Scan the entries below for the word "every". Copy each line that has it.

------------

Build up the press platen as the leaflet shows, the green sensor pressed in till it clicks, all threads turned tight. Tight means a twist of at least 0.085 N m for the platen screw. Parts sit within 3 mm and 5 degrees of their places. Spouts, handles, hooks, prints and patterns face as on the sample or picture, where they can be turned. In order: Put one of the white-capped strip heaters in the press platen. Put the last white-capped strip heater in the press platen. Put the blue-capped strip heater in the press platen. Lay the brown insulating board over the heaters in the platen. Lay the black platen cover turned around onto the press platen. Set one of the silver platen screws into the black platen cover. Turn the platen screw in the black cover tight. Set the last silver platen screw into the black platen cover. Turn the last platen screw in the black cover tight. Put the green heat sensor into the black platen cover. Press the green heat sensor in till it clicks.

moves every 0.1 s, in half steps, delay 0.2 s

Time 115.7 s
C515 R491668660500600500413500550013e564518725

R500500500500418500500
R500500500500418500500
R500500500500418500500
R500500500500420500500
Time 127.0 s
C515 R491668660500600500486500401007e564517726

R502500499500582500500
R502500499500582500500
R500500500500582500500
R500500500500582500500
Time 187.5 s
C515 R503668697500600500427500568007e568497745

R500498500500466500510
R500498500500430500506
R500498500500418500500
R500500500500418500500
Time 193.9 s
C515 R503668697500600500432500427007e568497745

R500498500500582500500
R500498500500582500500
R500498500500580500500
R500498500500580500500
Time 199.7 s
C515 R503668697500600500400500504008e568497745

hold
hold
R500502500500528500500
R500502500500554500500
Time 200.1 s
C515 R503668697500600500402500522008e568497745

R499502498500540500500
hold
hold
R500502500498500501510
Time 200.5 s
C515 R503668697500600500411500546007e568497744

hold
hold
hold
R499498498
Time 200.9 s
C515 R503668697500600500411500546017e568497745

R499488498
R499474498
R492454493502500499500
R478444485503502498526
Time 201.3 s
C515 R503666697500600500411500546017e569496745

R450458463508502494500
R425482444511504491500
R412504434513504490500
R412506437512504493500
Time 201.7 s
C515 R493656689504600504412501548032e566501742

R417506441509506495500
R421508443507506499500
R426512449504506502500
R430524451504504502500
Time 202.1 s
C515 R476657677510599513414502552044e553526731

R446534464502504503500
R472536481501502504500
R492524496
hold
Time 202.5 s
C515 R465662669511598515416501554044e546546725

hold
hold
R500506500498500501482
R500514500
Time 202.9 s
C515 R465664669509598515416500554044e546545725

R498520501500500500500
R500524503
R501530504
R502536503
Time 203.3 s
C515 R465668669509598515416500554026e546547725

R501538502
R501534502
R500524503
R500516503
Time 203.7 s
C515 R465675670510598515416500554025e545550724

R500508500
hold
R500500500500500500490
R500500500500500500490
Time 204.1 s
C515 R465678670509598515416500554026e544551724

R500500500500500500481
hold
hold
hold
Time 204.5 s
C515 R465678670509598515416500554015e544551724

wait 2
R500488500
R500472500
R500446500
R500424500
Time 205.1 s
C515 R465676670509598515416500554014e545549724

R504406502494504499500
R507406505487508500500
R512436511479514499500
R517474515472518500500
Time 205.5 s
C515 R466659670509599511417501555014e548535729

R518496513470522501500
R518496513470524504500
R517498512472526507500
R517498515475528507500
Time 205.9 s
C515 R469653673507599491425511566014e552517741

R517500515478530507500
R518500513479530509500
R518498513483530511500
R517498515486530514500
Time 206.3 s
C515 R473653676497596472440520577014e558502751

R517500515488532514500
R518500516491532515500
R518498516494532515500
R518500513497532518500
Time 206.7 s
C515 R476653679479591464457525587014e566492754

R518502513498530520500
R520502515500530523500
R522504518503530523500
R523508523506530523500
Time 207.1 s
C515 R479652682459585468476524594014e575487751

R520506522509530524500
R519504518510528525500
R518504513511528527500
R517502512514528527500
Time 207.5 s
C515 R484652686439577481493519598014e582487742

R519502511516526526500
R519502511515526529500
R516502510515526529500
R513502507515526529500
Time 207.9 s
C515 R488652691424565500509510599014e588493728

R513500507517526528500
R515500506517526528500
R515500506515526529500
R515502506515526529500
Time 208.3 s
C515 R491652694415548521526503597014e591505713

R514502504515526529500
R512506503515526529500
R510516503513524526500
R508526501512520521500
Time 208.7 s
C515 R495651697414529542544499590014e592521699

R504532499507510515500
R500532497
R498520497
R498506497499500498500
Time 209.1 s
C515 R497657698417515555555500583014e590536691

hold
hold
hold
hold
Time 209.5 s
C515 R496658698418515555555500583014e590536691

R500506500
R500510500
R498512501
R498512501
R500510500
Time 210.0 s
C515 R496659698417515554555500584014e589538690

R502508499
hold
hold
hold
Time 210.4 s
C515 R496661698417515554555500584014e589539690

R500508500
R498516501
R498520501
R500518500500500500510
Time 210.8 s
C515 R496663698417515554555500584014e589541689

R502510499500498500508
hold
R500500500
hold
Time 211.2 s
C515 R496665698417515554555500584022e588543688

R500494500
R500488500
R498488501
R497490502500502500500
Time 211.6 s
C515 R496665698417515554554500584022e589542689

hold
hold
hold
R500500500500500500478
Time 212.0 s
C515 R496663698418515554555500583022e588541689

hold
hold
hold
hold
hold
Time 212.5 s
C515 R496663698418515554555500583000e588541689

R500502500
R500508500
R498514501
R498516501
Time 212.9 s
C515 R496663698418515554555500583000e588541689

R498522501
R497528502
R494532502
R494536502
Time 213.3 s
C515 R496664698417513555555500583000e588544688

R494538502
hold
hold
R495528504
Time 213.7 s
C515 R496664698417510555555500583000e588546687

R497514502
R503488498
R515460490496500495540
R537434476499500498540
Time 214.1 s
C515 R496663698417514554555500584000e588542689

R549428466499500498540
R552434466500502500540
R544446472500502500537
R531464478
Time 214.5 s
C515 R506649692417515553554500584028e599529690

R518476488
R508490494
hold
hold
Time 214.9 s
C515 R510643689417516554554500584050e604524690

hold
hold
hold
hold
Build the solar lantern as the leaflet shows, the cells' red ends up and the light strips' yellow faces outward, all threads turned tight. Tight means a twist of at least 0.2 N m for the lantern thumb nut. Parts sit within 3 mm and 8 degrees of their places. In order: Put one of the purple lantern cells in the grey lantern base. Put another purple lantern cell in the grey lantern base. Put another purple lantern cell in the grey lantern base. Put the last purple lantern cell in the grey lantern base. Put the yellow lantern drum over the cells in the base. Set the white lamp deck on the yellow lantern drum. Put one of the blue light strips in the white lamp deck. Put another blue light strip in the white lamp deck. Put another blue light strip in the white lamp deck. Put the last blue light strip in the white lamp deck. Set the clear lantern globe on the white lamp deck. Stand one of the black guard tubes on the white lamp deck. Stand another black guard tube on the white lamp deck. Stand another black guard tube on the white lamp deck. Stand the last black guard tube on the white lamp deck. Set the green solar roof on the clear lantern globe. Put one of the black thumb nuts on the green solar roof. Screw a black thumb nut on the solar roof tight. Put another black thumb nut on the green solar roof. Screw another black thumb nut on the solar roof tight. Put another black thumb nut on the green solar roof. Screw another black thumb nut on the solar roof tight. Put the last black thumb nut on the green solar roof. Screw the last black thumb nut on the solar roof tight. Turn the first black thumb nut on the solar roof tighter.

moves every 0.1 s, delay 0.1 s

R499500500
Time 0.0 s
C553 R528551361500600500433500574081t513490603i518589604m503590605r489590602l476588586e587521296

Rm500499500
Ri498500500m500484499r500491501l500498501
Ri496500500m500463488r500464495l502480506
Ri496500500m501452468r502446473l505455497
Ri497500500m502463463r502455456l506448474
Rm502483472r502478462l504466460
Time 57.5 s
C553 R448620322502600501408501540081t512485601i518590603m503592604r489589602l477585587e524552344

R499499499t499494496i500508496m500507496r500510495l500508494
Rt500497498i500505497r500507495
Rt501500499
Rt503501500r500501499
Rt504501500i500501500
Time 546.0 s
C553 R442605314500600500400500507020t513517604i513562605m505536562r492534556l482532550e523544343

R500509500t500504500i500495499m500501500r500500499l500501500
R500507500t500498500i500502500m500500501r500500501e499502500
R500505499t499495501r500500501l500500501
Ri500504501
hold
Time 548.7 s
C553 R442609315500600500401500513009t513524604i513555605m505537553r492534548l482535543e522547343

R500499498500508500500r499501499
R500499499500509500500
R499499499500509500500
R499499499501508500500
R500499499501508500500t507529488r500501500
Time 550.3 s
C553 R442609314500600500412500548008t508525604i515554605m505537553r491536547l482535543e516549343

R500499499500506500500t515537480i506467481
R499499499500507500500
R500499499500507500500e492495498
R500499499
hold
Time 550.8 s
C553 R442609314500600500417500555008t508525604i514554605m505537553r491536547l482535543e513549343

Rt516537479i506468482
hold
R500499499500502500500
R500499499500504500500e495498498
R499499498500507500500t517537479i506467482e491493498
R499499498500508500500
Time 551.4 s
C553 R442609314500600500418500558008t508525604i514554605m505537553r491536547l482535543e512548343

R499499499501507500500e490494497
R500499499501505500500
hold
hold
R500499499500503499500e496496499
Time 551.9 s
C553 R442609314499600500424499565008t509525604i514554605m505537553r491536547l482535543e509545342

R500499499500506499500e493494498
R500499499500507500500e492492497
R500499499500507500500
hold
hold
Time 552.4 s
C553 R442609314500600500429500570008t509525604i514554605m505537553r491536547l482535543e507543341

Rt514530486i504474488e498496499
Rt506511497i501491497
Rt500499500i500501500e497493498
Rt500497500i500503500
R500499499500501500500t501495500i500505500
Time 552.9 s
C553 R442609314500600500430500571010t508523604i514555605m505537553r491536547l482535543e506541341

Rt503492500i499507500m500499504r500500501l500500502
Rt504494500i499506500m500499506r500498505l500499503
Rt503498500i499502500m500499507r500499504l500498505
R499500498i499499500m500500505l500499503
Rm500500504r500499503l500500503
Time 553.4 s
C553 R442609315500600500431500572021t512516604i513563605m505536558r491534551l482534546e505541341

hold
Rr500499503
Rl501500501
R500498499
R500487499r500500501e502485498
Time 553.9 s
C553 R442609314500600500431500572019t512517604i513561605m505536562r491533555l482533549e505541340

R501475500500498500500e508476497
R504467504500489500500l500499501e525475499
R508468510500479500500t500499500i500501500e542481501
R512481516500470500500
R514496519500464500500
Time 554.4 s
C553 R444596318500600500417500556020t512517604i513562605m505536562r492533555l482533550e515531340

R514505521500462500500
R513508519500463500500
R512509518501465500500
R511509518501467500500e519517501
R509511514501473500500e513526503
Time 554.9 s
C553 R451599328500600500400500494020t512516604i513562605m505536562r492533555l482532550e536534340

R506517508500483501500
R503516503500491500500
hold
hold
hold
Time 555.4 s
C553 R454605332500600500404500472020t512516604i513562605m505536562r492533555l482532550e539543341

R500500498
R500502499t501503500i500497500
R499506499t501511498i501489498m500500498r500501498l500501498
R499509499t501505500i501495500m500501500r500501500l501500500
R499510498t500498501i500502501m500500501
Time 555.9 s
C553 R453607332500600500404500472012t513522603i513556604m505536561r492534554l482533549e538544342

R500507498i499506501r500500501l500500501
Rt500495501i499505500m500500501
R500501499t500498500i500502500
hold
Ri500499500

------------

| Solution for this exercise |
moves every 0.1 s, in half steps, delay 0.2 s
moves every 0.1 s, delay 0.1 s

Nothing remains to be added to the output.